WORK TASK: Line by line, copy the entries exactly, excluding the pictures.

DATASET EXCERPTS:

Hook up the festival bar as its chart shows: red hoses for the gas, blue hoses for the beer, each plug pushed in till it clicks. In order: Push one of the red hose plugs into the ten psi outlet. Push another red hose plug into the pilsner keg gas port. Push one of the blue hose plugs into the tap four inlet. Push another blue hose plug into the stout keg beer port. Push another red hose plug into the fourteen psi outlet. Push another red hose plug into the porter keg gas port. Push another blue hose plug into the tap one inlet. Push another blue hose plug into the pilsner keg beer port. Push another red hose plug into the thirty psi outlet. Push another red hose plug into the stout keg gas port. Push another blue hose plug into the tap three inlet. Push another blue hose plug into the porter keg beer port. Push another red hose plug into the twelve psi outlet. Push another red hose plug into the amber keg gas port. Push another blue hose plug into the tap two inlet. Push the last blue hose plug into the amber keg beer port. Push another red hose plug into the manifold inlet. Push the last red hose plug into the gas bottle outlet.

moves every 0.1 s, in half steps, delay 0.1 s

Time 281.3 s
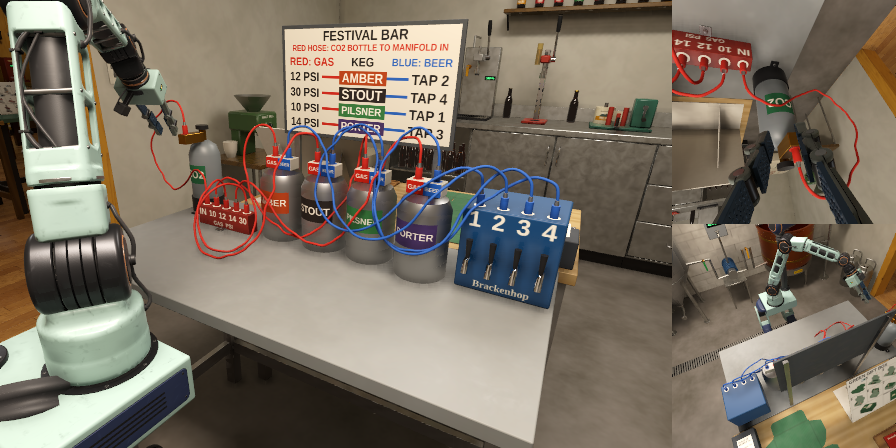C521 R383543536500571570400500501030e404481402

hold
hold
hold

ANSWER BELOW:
Hook up the festival bar as its chart shows: red hoses for the gas, blue hoses for the beer, each plug pushed in till it clicks. In order: Push one of the red hose plugs into the ten psi outlet. Push another red hose plug into the pilsner keg gas port. Push one of the blue hose plugs into the tap four inlet. Push another blue hose plug into the stout keg beer port. Push another red hose plug into the fourteen psi outlet. Push another red hose plug into the porter keg gas port. Push another blue hose plug into the tap one inlet. Push another blue hose plug into the pilsner keg beer port. Push another red hose plug into the thirty psi outlet. Push another red hose plug into the stout keg gas port. Push another blue hose plug into the tap three inlet. Push another blue hose plug into the porter keg beer port. Push another red hose plug into the twelve psi outlet. Push another red hose plug into the amber keg gas port. Push another blue hose plug into the tap two inlet. Push the last blue hose plug into the amber keg beer port. Push another red hose plug into the manifold inlet. Push the last red hose plug into the gas bottle outlet.

moves every 0.1 s, in half steps, delay 0.1 s

Time 281.3 s
C521 R383543536500571570400500501030e404481402

hold
hold
hold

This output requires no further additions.